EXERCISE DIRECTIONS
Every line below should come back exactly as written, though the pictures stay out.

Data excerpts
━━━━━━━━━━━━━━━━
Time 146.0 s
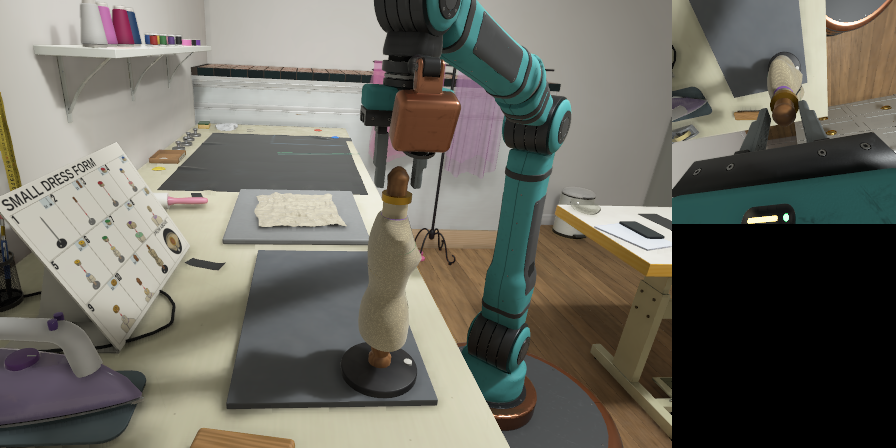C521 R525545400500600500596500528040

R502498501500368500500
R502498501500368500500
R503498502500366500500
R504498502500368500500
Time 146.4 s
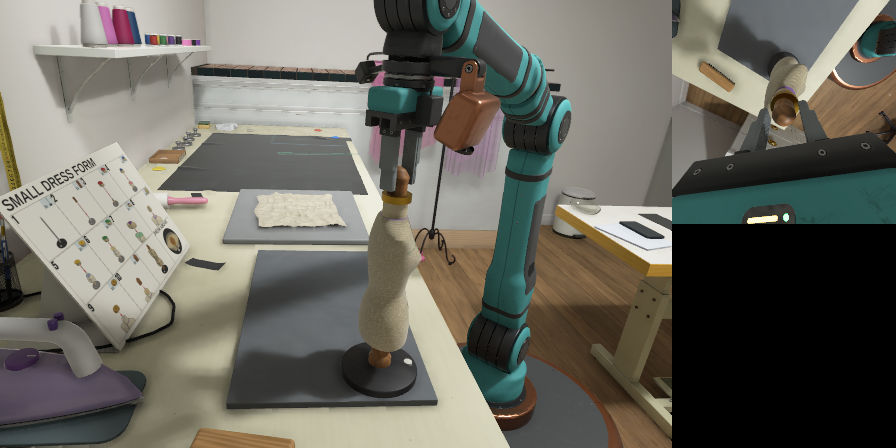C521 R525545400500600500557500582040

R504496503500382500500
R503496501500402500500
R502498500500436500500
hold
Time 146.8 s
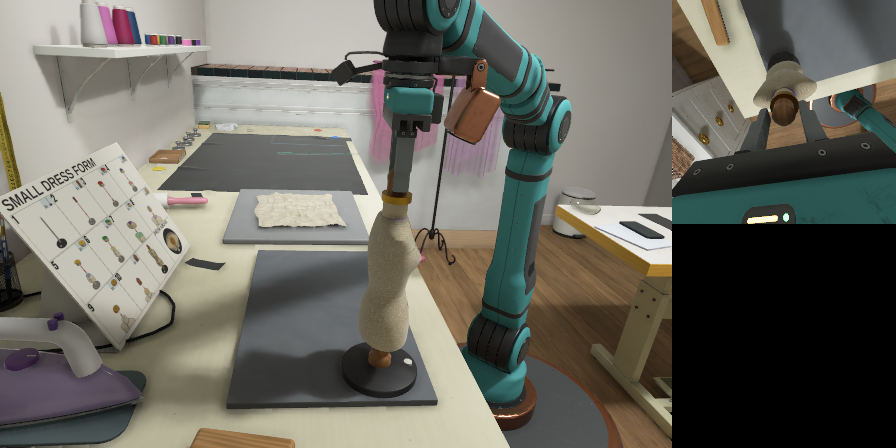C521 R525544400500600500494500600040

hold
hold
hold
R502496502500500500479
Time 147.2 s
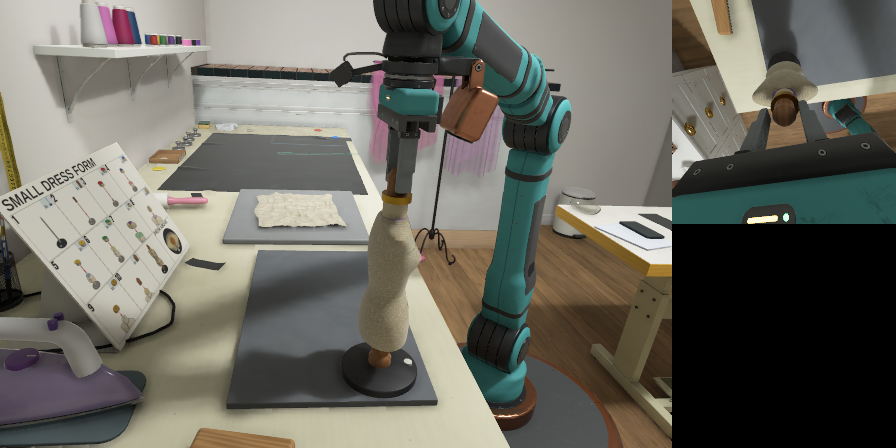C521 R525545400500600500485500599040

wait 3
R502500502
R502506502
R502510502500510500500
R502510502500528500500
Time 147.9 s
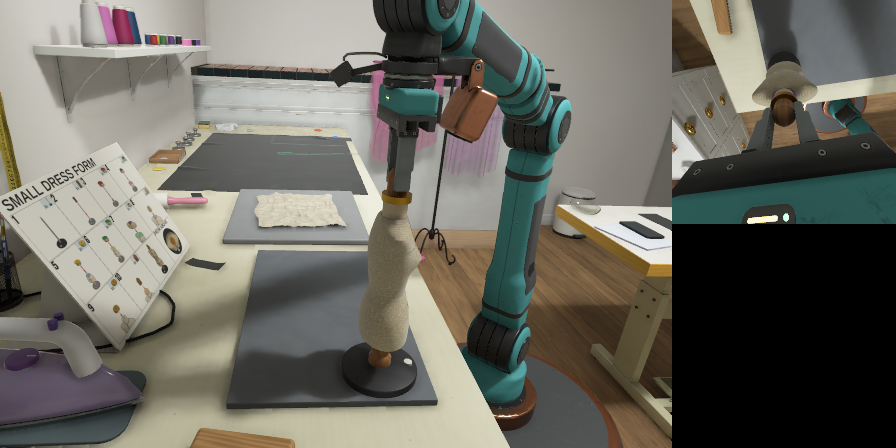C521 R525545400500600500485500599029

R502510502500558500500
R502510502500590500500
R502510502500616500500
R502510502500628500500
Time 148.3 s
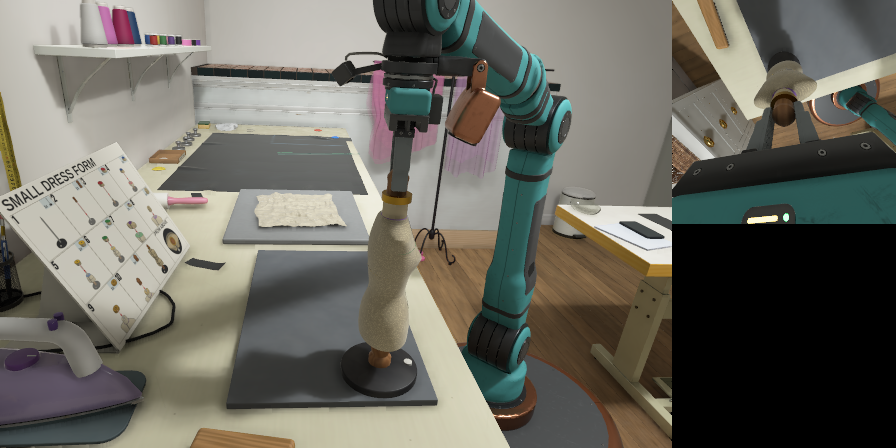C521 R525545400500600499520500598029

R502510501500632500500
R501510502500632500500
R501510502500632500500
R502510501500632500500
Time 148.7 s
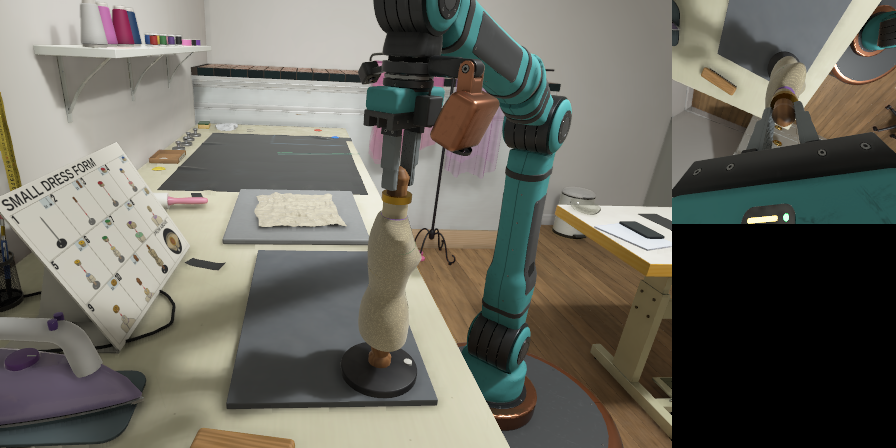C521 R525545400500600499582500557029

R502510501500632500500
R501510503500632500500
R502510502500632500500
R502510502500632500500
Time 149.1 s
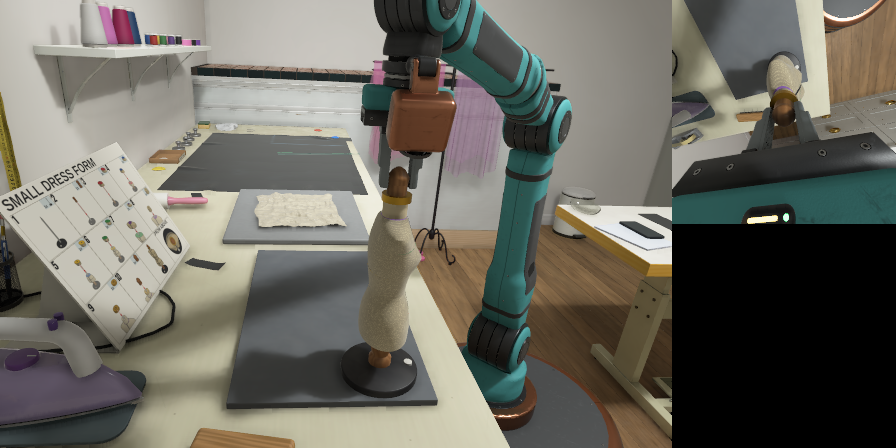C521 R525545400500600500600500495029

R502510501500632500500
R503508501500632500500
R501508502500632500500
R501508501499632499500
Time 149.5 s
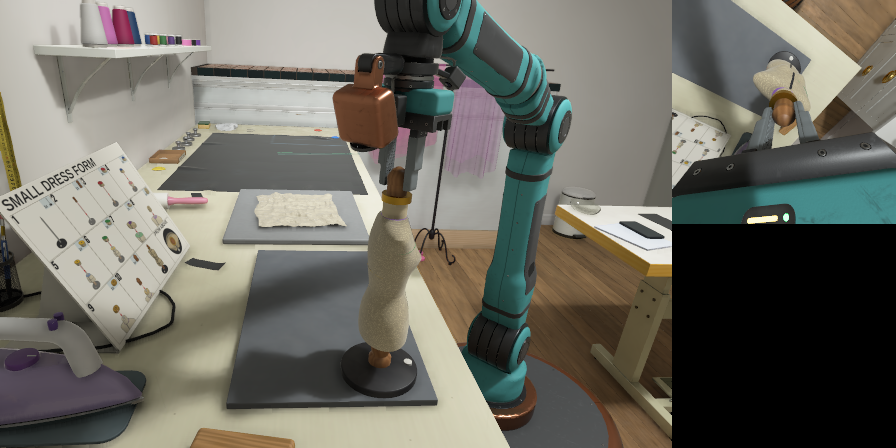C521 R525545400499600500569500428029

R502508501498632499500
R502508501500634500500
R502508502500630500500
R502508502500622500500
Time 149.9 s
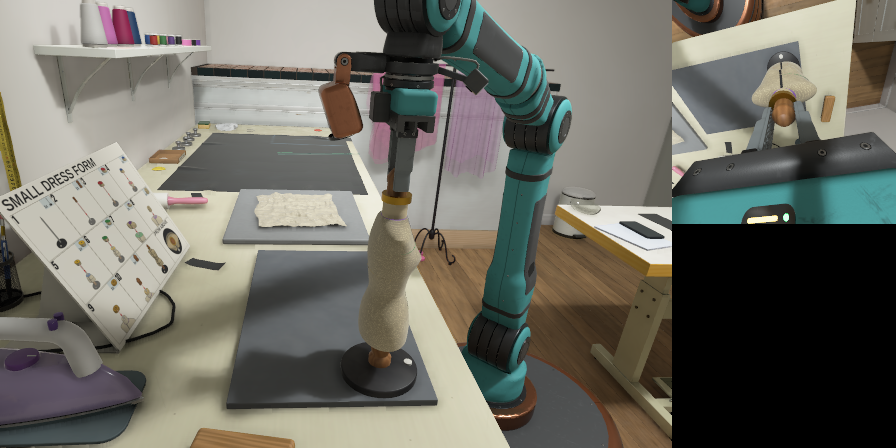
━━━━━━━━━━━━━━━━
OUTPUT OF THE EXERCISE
Time 146.0 s
C521 R525545400500600500596500528040

R502498501500368500500
R502498501500368500500
R503498502500366500500
R504498502500368500500
Time 146.4 s
C521 R525545400500600500557500582040

R504496503500382500500
R503496501500402500500
R502498500500436500500
hold
Time 146.8 s
C521 R525544400500600500494500600040

hold
hold
hold
R502496502500500500479
Time 147.2 s
C521 R525545400500600500485500599040

wait 3
R502500502
R502506502
R502510502500510500500
R502510502500528500500
Time 147.9 s
C521 R525545400500600500485500599029

R502510502500558500500
R502510502500590500500
R502510502500616500500
R502510502500628500500
Time 148.3 s
C521 R525545400500600499520500598029

R502510501500632500500
R501510502500632500500
R501510502500632500500
R502510501500632500500
Time 148.7 s
C521 R525545400500600499582500557029

R502510501500632500500
R501510503500632500500
R502510502500632500500
R502510502500632500500
Time 149.1 s
C521 R525545400500600500600500495029

R502510501500632500500
R503508501500632500500
R501508502500632500500
R501508501499632499500
Time 149.5 s
C521 R525545400499600500569500428029

R502508501498632499500
R502508501500634500500
R502508502500630500500
R502508502500622500500
Time 149.9 s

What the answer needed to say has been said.